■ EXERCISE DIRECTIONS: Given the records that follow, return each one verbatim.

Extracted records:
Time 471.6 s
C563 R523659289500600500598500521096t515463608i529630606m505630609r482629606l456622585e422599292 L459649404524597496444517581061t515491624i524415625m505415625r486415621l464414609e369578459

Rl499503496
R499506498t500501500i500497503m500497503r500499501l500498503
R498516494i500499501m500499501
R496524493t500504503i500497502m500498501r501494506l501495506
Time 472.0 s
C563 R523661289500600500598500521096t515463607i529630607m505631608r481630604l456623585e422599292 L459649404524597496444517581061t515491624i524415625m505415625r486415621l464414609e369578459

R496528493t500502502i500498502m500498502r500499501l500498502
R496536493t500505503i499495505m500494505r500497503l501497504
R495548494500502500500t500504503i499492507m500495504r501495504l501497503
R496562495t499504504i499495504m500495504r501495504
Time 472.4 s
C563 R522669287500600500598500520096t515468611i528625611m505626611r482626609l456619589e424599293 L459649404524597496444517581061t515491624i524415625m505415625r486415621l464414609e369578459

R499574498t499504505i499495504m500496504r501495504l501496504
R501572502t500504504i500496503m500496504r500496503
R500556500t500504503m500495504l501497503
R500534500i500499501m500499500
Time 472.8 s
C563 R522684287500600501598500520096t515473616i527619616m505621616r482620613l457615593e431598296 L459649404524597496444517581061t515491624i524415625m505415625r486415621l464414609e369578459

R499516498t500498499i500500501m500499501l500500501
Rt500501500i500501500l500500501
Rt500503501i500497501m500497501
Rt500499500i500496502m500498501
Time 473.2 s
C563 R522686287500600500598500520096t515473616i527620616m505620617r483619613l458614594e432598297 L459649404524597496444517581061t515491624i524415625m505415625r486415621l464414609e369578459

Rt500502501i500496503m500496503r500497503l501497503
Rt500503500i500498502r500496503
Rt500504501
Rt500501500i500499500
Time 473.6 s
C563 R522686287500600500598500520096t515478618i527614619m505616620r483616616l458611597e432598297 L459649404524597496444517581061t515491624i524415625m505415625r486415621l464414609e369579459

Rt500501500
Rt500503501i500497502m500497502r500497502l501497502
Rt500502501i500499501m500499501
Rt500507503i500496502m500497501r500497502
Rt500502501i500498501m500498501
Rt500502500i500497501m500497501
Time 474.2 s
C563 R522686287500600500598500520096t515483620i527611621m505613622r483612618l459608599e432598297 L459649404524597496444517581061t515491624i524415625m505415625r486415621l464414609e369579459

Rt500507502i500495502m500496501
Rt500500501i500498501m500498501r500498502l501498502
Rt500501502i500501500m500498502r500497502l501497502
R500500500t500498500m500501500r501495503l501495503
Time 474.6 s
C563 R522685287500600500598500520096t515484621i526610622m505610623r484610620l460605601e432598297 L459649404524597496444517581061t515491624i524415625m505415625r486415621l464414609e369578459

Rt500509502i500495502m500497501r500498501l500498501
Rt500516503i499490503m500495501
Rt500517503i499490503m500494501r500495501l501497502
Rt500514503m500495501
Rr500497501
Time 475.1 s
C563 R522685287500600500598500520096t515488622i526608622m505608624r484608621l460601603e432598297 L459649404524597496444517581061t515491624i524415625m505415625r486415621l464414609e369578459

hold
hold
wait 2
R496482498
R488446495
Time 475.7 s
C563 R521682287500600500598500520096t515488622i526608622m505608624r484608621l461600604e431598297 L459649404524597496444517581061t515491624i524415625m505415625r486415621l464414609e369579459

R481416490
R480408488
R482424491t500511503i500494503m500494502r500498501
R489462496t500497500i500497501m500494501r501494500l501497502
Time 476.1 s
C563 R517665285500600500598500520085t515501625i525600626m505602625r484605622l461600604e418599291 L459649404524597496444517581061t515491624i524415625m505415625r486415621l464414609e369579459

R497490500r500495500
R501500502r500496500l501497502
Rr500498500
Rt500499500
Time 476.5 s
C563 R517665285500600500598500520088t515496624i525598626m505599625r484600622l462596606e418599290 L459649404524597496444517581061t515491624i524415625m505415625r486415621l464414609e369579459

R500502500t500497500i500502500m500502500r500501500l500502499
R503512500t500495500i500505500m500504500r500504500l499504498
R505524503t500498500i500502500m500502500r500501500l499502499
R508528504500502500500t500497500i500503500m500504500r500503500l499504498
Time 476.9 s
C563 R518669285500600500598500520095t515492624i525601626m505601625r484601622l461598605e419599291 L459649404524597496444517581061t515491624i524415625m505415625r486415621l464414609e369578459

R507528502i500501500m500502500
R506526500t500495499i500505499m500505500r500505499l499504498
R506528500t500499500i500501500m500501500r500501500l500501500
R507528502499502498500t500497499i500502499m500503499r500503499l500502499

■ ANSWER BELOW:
Time 471.6 s
C563 R523659289500600500598500521096t515463608i529630606m505630609r482629606l456622585e422599292 L459649404524597496444517581061t515491624i524415625m505415625r486415621l464414609e369578459

Rl499503496
R499506498t500501500i500497503m500497503r500499501l500498503
R498516494i500499501m500499501
R496524493t500504503i500497502m500498501r501494506l501495506
Time 472.0 s
C563 R523661289500600500598500521096t515463607i529630607m505631608r481630604l456623585e422599292 L459649404524597496444517581061t515491624i524415625m505415625r486415621l464414609e369578459

R496528493t500502502i500498502m500498502r500499501l500498502
R496536493t500505503i499495505m500494505r500497503l501497504
R495548494500502500500t500504503i499492507m500495504r501495504l501497503
R496562495t499504504i499495504m500495504r501495504
Time 472.4 s
C563 R522669287500600500598500520096t515468611i528625611m505626611r482626609l456619589e424599293 L459649404524597496444517581061t515491624i524415625m505415625r486415621l464414609e369578459

R499574498t499504505i499495504m500496504r501495504l501496504
R501572502t500504504i500496503m500496504r500496503
R500556500t500504503m500495504l501497503
R500534500i500499501m500499500
Time 472.8 s
C563 R522684287500600501598500520096t515473616i527619616m505621616r482620613l457615593e431598296 L459649404524597496444517581061t515491624i524415625m505415625r486415621l464414609e369578459

R499516498t500498499i500500501m500499501l500500501
Rt500501500i500501500l500500501
Rt500503501i500497501m500497501
Rt500499500i500496502m500498501
Time 473.2 s
C563 R522686287500600500598500520096t515473616i527620616m505620617r483619613l458614594e432598297 L459649404524597496444517581061t515491624i524415625m505415625r486415621l464414609e369578459

Rt500502501i500496503m500496503r500497503l501497503
Rt500503500i500498502r500496503
Rt500504501
Rt500501500i500499500
Time 473.6 s
C563 R522686287500600500598500520096t515478618i527614619m505616620r483616616l458611597e432598297 L459649404524597496444517581061t515491624i524415625m505415625r486415621l464414609e369579459

Rt500501500
Rt500503501i500497502m500497502r500497502l501497502
Rt500502501i500499501m500499501
Rt500507503i500496502m500497501r500497502
Rt500502501i500498501m500498501
Rt500502500i500497501m500497501
Time 474.2 s
C563 R522686287500600500598500520096t515483620i527611621m505613622r483612618l459608599e432598297 L459649404524597496444517581061t515491624i524415625m505415625r486415621l464414609e369579459

Rt500507502i500495502m500496501
Rt500500501i500498501m500498501r500498502l501498502
Rt500501502i500501500m500498502r500497502l501497502
R500500500t500498500m500501500r501495503l501495503
Time 474.6 s
C563 R522685287500600500598500520096t515484621i526610622m505610623r484610620l460605601e432598297 L459649404524597496444517581061t515491624i524415625m505415625r486415621l464414609e369578459

Rt500509502i500495502m500497501r500498501l500498501
Rt500516503i499490503m500495501
Rt500517503i499490503m500494501r500495501l501497502
Rt500514503m500495501
Rr500497501
Time 475.1 s
C563 R522685287500600500598500520096t515488622i526608622m505608624r484608621l460601603e432598297 L459649404524597496444517581061t515491624i524415625m505415625r486415621l464414609e369578459

hold
hold
wait 2
R496482498
R488446495
Time 475.7 s
C563 R521682287500600500598500520096t515488622i526608622m505608624r484608621l461600604e431598297 L459649404524597496444517581061t515491624i524415625m505415625r486415621l464414609e369579459

R481416490
R480408488
R482424491t500511503i500494503m500494502r500498501
R489462496t500497500i500497501m500494501r501494500l501497502
Time 476.1 s
C563 R517665285500600500598500520085t515501625i525600626m505602625r484605622l461600604e418599291 L459649404524597496444517581061t515491624i524415625m505415625r486415621l464414609e369579459

R497490500r500495500
R501500502r500496500l501497502
Rr500498500
Rt500499500
Time 476.5 s
C563 R517665285500600500598500520088t515496624i525598626m505599625r484600622l462596606e418599290 L459649404524597496444517581061t515491624i524415625m505415625r486415621l464414609e369579459

R500502500t500497500i500502500m500502500r500501500l500502499
R503512500t500495500i500505500m500504500r500504500l499504498
R505524503t500498500i500502500m500502500r500501500l499502499
R508528504500502500500t500497500i500503500m500504500r500503500l499504498
Time 476.9 s
C563 R518669285500600500598500520095t515492624i525601626m505601625r484601622l461598605e419599291 L459649404524597496444517581061t515491624i524415625m505415625r486415621l464414609e369578459

R507528502i500501500m500502500
R506526500t500495499i500505499m500505500r500505499l499504498
R506528500t500499500i500501500m500501500r500501500l500501500
R507528502499502498500t500497499i500502499m500503499r500503499l500502499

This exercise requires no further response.